I also believe that poetry should not reinvent the wheel, and leave the things that CICD does best. That's why I mentioned that I prefer invoking git myself (i.e. the CICD takes care of that), because every CICD pipeline is different. But IMHO bumping versions of the subpackages is something everybody will need, that's why I propose to make this part into poetry. Or as an alternative, as a plug-in to poetry. After that, users can version, publish to you, etc. the way they want.

remram44 commented 3 years ago

If I run poetry add in a subdirectory, it will generate a poetry.lock there instead of updating the root-level one. Same with running poetry run or poetry shell in a subdirectory. This is different from what workspace-aware package managers do.

KoltesDigital commented 3 years ago

@remram44 exactly, that's why I've proposed new root-level commands poetry package <name> add/remove, which mimics Yarn or Cargo CLI features.

My experience with monorepos is that the users should not run commands from subdirectories. If one were to add from a subdirectory with either Yarn or Cargo, this would create undesired lock files too. And this would be reasonable. I don't expect a project manager tool to find out if the current project is actually part of a larger monorepo. Monorepo settings define which subdirectories are to be considered as subpackages (workspaces in package.json, Cargo.toml, and in my proposition), not the other way around.

remram44 commented 3 years ago

Cargo gets this right, I don't know why you say this is unreasonable. The shortcomings of some tools are no argument to ignore the behavior of working tools.

KoltesDigital commented 3 years ago

@remram44 interesting, I wasn't aware of this feature of Cargo. But well, we're having different views about what should the monorepo support look like. Our two views are different, but not exclusive, so let's have both.

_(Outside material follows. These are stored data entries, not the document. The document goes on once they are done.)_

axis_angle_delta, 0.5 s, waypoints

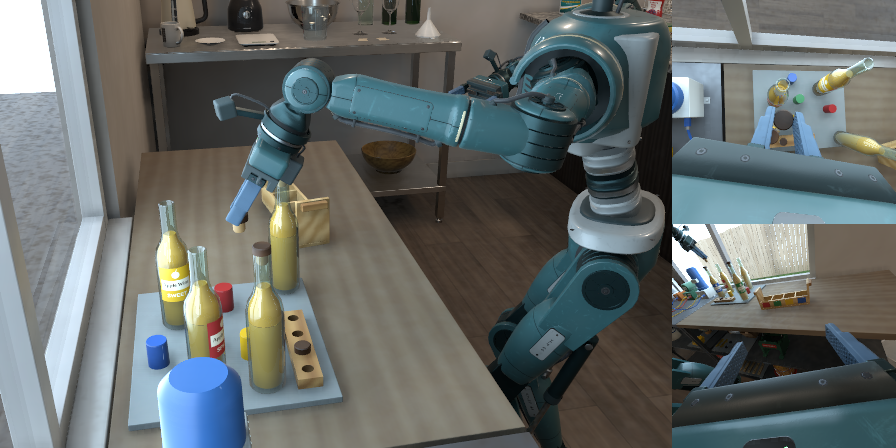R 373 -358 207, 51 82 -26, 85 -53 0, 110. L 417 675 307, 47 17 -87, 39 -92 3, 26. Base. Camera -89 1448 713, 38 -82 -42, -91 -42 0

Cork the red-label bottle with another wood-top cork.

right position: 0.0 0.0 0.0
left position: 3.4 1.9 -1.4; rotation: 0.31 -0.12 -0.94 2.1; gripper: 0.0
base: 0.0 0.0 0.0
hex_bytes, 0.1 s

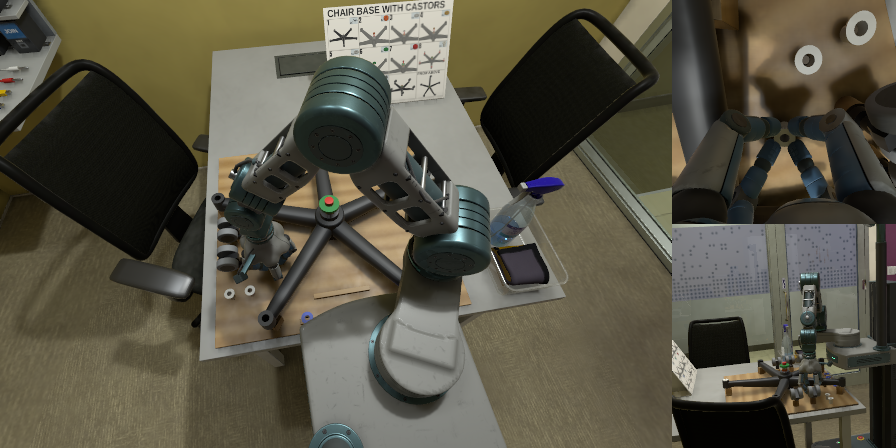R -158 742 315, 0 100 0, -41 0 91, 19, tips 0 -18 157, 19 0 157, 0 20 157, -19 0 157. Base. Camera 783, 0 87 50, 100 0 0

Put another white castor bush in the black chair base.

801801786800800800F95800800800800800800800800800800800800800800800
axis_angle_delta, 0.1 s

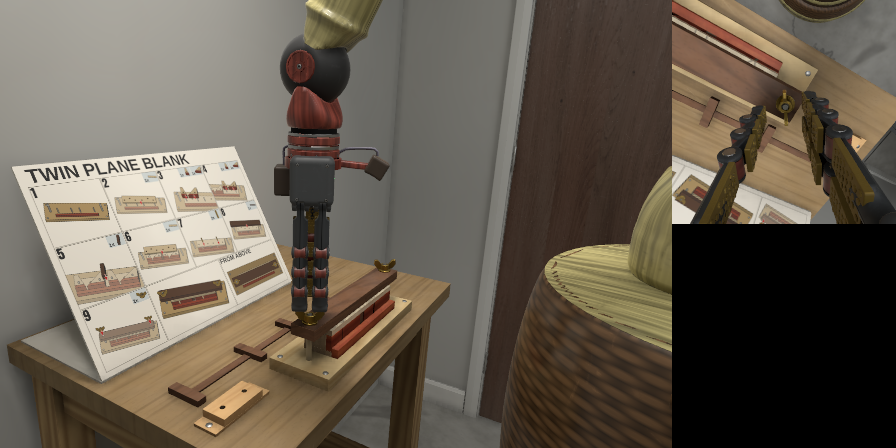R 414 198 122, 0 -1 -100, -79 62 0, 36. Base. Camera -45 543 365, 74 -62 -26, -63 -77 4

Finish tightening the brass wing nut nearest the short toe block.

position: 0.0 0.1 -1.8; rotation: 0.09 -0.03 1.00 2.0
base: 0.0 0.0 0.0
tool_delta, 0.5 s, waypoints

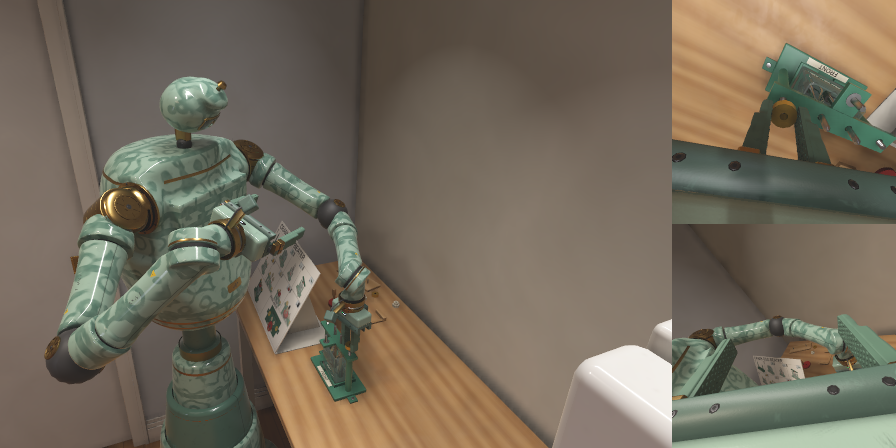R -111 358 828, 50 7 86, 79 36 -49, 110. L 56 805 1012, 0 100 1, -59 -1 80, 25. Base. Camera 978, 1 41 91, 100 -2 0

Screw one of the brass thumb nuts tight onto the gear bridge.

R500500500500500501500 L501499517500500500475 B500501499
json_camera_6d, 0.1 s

davidroeca commented 3 years ago

Jumping in here regarding yarn behavior—running a yarn add in a yarn workspace does not generate a subdirectory lock file, though it does modify the subdirectory package.json. This may not be the case if you haven’t specified the subdirectory as a workspace, but I think what we’re hoping for with this issue is something that enables us to have a multi-package lockfile akin to the yarn workspaces feature (since the multi-lockfile monorepo is close to being/already supported?)

airtonix commented 3 years ago

I'm not so sure python can achieve the same level of awesome with monorepos that nodejs has been able to.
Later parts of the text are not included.